If that's the case I'm a lousy one.

No. I don't do any of this stuff and it has never occurred to me to do it.

Maybe reflect on how the other person is feeling with your comments and adapt if possible. Sometimes you can't. My SO grandma says racist stuff to me all the time and I just laugh inside. I could debate her but what value is there for me. She's on deaths door anyway. Grandma also used to trash talk mom until my SO said stop it. Those are examples of Just go with the flow or end the behavior that is causing stress.

Everyone manipulates everyone around them unknowingly all the time. Even altruistic behavior exists partly because it makes other people think good things about you.

Only if you'd stop all human contact would you stop that. We're built to want things (mostly sex+resources) from other people, and we're equipped to get it.

We also all have "dark" ("psychopathic") thoughts & behaviors that we're hiding, not only from others but also ourselves. Some people embrace them more than others, some people resist them more than others.

I can suggest The Moral Animal for deeper understanding.

I choose to handle this by not interacting with people.

My wife, a psychologist, says that you could be a psychopath, but its much more likely you have borderline personality disorder or are on the austism spectrum

i don't because i don't meet the diagnostic criteria for ASPD

No.
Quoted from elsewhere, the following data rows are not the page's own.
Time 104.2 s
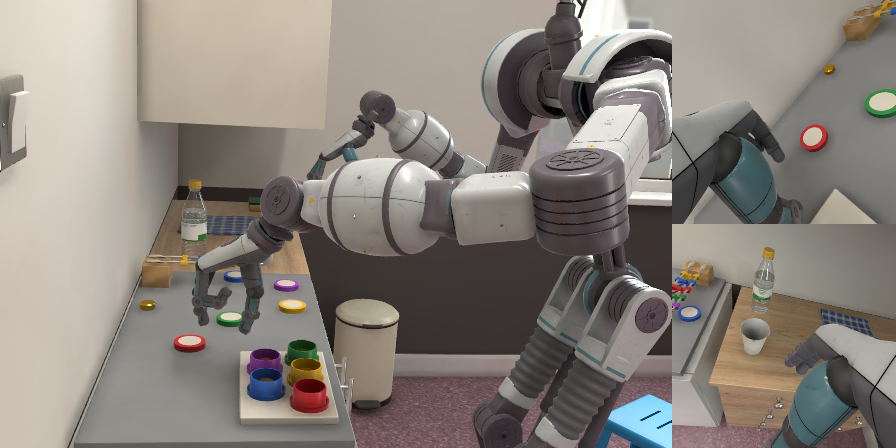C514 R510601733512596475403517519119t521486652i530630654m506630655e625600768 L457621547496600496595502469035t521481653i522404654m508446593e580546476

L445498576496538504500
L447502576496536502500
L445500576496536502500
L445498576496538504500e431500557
That's a very weird thing to wonder about and almost makes me think you might actually be a psycho.

A psychopath wouldn't be worried about whether they're a psychopath.
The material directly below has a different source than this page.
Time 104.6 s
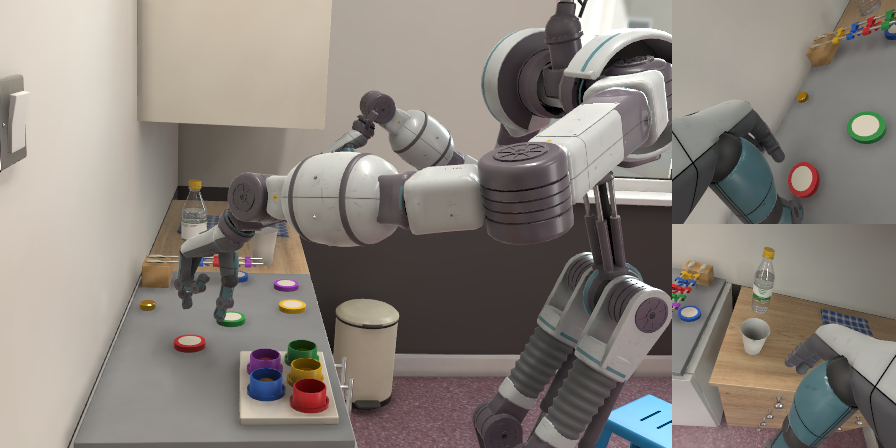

They would be worried abouth whether others perceive them as being a psychopath.

With a name like Thorny_Insight, I imagine you’ve already accepted and internalized the possibility that your internally critical mindset is equally external. This doesn’t make you evil, it doesn’t make you awful to be around, it just means that you have embraced the personality that you currently question, even if it isn’t who you truly are.
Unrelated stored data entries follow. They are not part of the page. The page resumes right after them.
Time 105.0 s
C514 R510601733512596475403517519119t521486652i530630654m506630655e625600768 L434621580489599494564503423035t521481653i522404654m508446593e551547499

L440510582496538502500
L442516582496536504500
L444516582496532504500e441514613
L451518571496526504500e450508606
The world is becoming a very different place and the personality you have is one which is constantly questioned by people that think what is good is conformity and acceptance of anything and everything. There is no reason you need to conform or accept everything at face value.

No, because I knowingly manipulate the people around me. I'm firmly against violence, including emotional and verbal violence, so I make the effort to manipulate people with misdirection and incentives rather than threats or punishment.

Every manipulates others all the time, whether they know it or not, whether they admit it or not. The important thing is to do it ethically, and how can you do that if you're not aware of the effects you have on others?

It's good that you are engaging in self-examination in this way. I might suggest that there's a difference between being honest and being blunt. Just because you refuse to lie does not mean you always need to tell the truth, rather that you only tell the truth. You're allowed to keep silent, to leave a true-but-painful confrontation unspoken.

Oh I definitely omit information. It's just that I don't say things I don't believe/mean.

The important thing is to do it ethically

No, the important thing is not doing it for nefarious or merely self-serving purposes.

I think most people would agree those are ethical concerns.